Scharfe Kritik am "Manifest für Frieden"

In der Debatte um ein "Manifest für Frieden" zum russischen Angriffskrieg in der Ukraine wird der Tonfall schärfer. Am Dienstag kritisierte der Politologe Münkler die Initiatorinnen Alice Schwarzer und Sahra Wagenknecht vehement.

Köln (epd). Der Politologe Herfried Münkler hat das von der Publizistin Alice Schwarzer und der Linken-Politikerin Sahra Wagenknecht initiierte „Manifest für Frieden“ scharf verurteilt. In dem Text wird Bundeskanzler Olaf Scholz (SPD) aufgefordert, „die Eskalation der Waffenlieferungen zu stoppen“ und sich umgehend für einen Waffenstillstand sowie Friedensverhandlungen zwischen Russland und der Ukraine einzusetzen. Münkler sagte dem „Kölner Stadt-Anzeiger“ (Dienstag), das Manifest „ist beschönigend, verlogen und geht gewissermaßen eine Komplizenschaft mit dem Aggressor ein“.

Münkler kritisierte, auch in der Beschreibung des Kriegsgeschehens sei das Manifest verlogen. Er nannte als ein Beispiel die Formulierung zu Beginn des Manifests „Frauen wurden vergewaltigt“. „Als ob unklar wäre, wer diese abscheulichen Verbrechen begangen hat“, kritisierte der Berliner Politologe. Das Manifest sage eben nicht klar, dass die russische Armee in die Ukraine eingefallen sei.

Der emeritierte Professor der Berliner Humboldt-Universität hielt den Initiatorinnen außerdem vor, mit ihrem Manifest die gesamte Idee des Pazifismus und das Grundanliegen der Friedensbewegung bloßzustellen. Die Idee des Pazifismus, wie sie seit dem Anfang des 20. Jahrhunderts in internationale Vertragssysteme überführt worden sei, beruhe auf dem Verbot des Angriffskriegs, erklärte Münkler. Die Verteidigung gegen einen Aggressor bleibe selbstverständlich zulässig. „Das Manifest aber nivelliert fortgesetzt die Kategorien von Angriff und Verteidigung. Pazifismus ist dann nichts anderes als Unterwerfungsbereitschaft“, betonte er.

Münkler widersprach auch der schlichten Alternative „Krieg oder Diplomatie“, wie das Manifest sie aufmache. Im Ukraine-Krieg wurde und werde verhandelt, etwa beim Abkommen über Getreidelieferungen.
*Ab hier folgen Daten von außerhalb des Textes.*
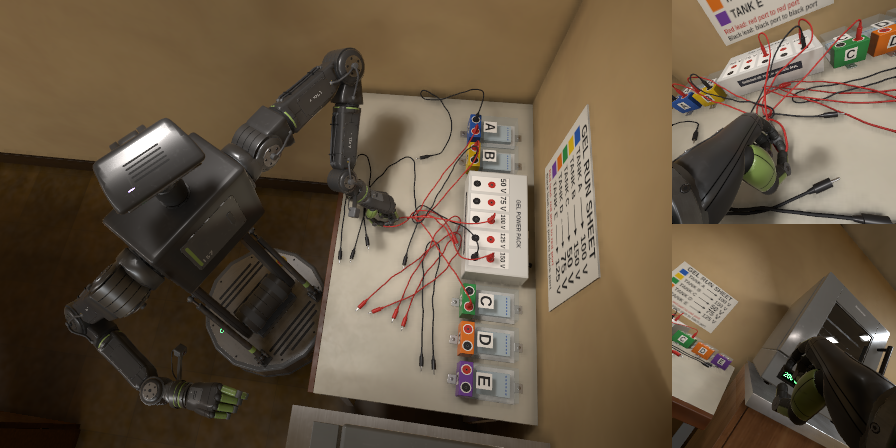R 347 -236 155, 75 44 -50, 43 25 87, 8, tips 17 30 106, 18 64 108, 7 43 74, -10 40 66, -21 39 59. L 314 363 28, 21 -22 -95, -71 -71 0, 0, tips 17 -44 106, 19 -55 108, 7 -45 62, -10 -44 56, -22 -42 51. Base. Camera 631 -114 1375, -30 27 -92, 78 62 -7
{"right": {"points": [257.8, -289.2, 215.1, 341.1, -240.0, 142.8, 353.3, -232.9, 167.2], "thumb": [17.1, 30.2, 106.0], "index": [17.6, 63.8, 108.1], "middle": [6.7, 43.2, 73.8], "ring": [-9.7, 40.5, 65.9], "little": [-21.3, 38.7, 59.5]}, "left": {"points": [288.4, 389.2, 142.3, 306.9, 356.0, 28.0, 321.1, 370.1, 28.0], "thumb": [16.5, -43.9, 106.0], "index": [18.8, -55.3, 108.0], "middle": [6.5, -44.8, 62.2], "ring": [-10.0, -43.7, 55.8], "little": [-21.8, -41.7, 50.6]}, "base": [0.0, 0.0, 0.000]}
Zu den Erstunterzeichnenden des Friedensaufrufs gehören neben den Initiatorinnen und der früheren Ratsvorsitzenden der Evangelischen Kirche in Deutschland, Margot Käßmann, unter anderem der Journalist Franz Alt, der Schauspieler Henry Hübchen, die Schauspielerinnen Hanna Schygulla, Jutta Speidel und Katharina Thalbach, der Sozialmediziner und ehemalige Bundespräsidentschaftskandidat Gerhard Trabert, der CSU-Politiker Peter Gauweiler, der SPD-Politiker Günter Verheugen, die Grünen-Politikerin Antje Vollmer, der Dirigent Justus Frantz und der Sänger Reinhard Mey.

Auch der frühere Bundeswehr-General Erich Vad ist einer der Erstunterzeichner der Petition, die vor der Gefahr eines dritten Weltkriegs warnt, sollten der Ukraine weiter schwere Waffen und etwa Kampfjets geliefert werden. Vad erneuerte diese Warnung am Dienstag. „Es kann in dieser Lage keine militärische Lösung herbeigeführt werden“, sagte er im NDR Info-Radio: „Es ist zwar sinnvoll, die Ukraine zu stabilisieren, aber im Moment eskalieren wir weiter, ohne die Situation zu ändern.“

Der frühere Chef der Münchner Sicherheitskonferenz, Wolfgang Ischinger, sprach sich hingegen im RBB24 Inforadio dafür aus, beim Thema Waffenlieferungen des Westens an die Ukraine nichts auszuschließen: „Wir sollten möglichst alles vermeiden, was der russischen Seite zusätzliche Sicherheit für die eigene Planung bietet.“ Ob man schlussendlich Kampfflugzeuge liefere oder sich an Lieferungen beteilige, „ist eine zweite Frage“.